Before I kill him. He knew I’d kill him when I found out. He’s accepted his death. The gun is only on the table to protect Charlotte from my rage. I can accept that. Even respect it, begrudgingly as fuck.

He puts his fingertips on the desk, and the gesture is so familiar it tears something in my chest. My dad used to do the same thing when he was about to explain something. Fingertips to a desk calendar. Concentrating on the past.

“We formed a consortium.” He glances up at me as if to make sure I’m following. I am fucking following. “We really thought it would go well. James and I—” He stops and clears his throat. I’ll be damned. Tears in his eyes. New ones. “James and I were friends. Closest friend I had. He was—he had an enthusiasm for projects like that. He was always so sure it would work out. And I regret…”

“What?” My heartbeat ratchets up. Cultivating patience has been difficult. Waiting for these details is impossible.

“I regret that I was in a worse financial spot than James was. Than your parents were. So when the real estate tides turned and the consortium got fucked, it meant that James was going to be in trouble, but I was going to be ruined.” He shakes his head. He must have thought about this a million times. He’s been alive to think about it, unlike my parents. “Victoria—she lived for her committees and charities. And Charlotte was in a fancy girls’ school. I couldn’t—”

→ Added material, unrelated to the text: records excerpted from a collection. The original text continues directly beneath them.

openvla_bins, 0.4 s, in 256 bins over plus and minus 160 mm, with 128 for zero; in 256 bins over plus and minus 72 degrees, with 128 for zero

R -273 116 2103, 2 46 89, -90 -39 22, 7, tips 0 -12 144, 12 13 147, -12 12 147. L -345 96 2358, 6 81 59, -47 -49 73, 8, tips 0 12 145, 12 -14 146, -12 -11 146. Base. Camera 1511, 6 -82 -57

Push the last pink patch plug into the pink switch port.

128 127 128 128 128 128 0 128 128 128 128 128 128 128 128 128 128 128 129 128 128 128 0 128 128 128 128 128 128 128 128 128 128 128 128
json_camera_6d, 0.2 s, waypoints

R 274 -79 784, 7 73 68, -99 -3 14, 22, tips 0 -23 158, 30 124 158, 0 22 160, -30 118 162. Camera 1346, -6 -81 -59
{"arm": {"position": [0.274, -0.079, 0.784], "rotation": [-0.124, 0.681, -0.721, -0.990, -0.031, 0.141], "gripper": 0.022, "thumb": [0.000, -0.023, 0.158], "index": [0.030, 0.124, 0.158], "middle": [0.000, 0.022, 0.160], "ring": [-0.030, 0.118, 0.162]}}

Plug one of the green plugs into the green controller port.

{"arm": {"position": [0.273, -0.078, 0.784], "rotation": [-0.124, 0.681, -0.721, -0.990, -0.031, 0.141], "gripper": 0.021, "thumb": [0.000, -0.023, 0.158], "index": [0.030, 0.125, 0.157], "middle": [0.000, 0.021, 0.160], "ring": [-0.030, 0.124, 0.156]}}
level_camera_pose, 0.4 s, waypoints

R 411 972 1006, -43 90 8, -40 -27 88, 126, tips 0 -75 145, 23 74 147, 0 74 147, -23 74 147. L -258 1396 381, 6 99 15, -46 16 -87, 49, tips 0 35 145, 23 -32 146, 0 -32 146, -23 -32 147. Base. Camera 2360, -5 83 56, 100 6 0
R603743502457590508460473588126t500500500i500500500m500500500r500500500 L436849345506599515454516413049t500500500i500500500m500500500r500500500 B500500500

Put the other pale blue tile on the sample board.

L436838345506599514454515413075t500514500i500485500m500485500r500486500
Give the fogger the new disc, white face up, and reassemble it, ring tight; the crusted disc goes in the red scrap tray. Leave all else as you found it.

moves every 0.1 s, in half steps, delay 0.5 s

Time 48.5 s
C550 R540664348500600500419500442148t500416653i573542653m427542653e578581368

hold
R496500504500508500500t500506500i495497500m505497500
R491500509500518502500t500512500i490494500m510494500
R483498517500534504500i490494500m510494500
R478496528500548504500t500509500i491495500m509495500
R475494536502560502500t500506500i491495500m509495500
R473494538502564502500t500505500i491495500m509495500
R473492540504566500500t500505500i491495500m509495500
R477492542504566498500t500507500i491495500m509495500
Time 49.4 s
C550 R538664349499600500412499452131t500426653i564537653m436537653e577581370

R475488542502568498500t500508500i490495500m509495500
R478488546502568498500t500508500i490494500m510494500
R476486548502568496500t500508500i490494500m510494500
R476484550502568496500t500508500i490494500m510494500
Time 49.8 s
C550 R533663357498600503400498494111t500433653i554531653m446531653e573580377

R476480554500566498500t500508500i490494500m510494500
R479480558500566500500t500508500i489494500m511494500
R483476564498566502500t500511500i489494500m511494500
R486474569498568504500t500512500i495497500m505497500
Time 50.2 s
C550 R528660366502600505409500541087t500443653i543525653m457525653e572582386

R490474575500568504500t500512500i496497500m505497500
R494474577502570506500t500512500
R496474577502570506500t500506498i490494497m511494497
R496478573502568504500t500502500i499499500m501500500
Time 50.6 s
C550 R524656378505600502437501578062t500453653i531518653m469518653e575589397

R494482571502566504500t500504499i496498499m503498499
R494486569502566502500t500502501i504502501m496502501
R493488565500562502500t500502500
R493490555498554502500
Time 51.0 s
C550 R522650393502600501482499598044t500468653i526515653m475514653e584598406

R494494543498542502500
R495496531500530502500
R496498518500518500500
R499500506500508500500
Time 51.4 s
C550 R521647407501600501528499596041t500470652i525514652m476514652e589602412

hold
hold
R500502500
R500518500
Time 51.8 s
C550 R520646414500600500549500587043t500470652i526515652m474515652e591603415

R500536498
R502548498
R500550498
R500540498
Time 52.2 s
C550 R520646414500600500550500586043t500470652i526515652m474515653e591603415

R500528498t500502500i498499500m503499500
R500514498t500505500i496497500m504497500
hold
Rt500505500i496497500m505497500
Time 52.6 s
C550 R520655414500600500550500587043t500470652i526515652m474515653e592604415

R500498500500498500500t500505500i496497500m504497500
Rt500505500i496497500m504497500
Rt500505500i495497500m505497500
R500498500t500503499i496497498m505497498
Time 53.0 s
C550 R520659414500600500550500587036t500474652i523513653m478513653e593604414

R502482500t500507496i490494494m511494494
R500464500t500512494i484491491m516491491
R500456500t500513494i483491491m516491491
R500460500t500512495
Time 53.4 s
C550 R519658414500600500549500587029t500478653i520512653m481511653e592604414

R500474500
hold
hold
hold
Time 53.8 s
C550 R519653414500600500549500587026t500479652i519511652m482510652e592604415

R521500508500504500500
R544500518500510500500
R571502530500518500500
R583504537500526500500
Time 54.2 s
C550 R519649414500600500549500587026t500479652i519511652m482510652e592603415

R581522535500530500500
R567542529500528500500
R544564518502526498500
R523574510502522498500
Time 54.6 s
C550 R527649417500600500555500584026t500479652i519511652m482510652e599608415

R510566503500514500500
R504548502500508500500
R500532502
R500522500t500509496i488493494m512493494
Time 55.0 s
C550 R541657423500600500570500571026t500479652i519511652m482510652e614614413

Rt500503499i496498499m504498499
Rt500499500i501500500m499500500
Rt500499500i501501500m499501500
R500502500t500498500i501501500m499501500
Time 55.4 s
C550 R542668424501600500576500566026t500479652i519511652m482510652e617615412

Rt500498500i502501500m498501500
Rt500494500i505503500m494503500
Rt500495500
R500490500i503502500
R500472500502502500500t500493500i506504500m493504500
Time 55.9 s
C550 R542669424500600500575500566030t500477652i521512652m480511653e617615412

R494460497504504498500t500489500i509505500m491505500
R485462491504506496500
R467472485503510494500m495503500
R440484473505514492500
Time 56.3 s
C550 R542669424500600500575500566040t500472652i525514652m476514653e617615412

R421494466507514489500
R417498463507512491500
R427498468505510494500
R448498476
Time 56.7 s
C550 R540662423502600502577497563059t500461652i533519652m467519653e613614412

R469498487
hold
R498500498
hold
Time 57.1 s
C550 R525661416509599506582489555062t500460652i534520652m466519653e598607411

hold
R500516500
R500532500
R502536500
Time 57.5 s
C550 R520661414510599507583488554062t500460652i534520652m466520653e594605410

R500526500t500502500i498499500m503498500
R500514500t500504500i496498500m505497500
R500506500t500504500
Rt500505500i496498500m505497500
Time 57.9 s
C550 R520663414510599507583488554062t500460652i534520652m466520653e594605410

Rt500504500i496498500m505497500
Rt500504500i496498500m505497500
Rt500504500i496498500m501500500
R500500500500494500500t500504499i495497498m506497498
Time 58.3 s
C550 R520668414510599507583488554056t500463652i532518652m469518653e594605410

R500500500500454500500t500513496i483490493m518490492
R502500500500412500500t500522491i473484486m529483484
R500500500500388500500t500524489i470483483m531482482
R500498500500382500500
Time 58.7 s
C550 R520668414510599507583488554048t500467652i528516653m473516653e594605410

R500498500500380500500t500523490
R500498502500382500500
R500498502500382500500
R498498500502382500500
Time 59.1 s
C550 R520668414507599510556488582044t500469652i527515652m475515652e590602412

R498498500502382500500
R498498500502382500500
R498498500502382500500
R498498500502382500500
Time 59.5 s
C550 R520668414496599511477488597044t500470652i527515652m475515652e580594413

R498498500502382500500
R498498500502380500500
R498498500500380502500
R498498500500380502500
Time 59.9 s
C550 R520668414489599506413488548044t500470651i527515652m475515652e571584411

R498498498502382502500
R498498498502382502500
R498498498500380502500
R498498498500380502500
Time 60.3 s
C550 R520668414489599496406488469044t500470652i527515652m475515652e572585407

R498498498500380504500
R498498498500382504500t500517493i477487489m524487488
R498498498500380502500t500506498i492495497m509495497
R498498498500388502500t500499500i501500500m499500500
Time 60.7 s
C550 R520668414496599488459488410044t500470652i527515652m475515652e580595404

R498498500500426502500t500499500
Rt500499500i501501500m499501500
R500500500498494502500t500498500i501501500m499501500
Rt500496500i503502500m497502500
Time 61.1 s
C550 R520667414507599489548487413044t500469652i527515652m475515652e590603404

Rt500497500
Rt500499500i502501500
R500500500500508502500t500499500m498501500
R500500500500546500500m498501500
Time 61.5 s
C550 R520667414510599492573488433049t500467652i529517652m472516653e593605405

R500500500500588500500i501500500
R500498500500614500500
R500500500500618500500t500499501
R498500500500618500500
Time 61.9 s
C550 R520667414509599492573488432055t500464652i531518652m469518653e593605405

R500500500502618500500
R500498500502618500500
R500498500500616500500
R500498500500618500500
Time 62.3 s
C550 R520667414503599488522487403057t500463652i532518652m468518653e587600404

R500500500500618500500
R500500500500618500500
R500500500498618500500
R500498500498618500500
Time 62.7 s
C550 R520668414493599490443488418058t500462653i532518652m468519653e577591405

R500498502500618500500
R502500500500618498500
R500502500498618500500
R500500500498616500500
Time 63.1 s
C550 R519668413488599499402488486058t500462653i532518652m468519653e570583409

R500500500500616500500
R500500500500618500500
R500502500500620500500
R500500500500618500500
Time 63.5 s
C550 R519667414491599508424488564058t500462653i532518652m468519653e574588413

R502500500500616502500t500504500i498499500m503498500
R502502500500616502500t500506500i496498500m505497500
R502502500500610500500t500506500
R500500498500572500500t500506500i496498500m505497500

“You couldn’t disappoint them? You had to kill my parents instead?” I’m louder than I intended. It’s a struggle to regain control.

“I begged James to reconsider.” Cyrus gets louder, clearer, though he stays seated. “Begged. I went to the house—I begged him. He refused. His principles were going to take us both down.” He laughs, the sound rough. “I guess they still will.”

“Did you set the fire?”

“No. We hired someone.”

“You and Victoria?”

“The consortium.”

He keeps talking about this consortium. Realization dawns.

“It wasn’t just you and my father.”

“There were five of us. Hill. Van Kempt. Bettencourt. Chambers. Newhouse. Five families. We all thought getting the insurance payout was the safest bet.”

“Five families and the best you could come up with was insurance fraud?”

“Only your father disagreed.” Of fucking course he did. He didn’t like scams or fraud. He’d rather take it on the chin. My father always told us that risk was part of any venture, and you had to be willing to pay the consequences. “I should have stood with him. I know that. I was so afraid of losing everything, but look at me—my wife left. My daughter hates me. My business is in shambles. It’s over anyway. I lost everything anyway.”

I don’t feel bad for him. “You were all in on it?”

“Yes. It was Bettencourt’s idea. I’m not—” He puts a hand in the air like he’s going to stop me from commenting. “I’m not defending it. You want to know what happened, so I’m telling you. Bettencourt said we needed to burn the building. I agreed, but we knew, we all knew, that if there was some mysterious fire, James would know it was one of us. His principles would keep us from collecting the payout. So Bettencourt hired someone to set the fire and lure your father there. I signed off on it.”

Rage crumples my bones, burns them to ash. My skin feels singed. Pain sears across my knee. “Motherfucker.”

“I deserve whatever you’re about to do to me.” The whites of his eyes are huge. He’s afraid to die. Cyrus pushes the gun across the desk toward me and stands. He’s decided to die on his feet. “Go ahead.”

I should do it. I know I should. I should pick up the gun and put a bullet through his head. No more breathing for the man who signed my father’s death warrant.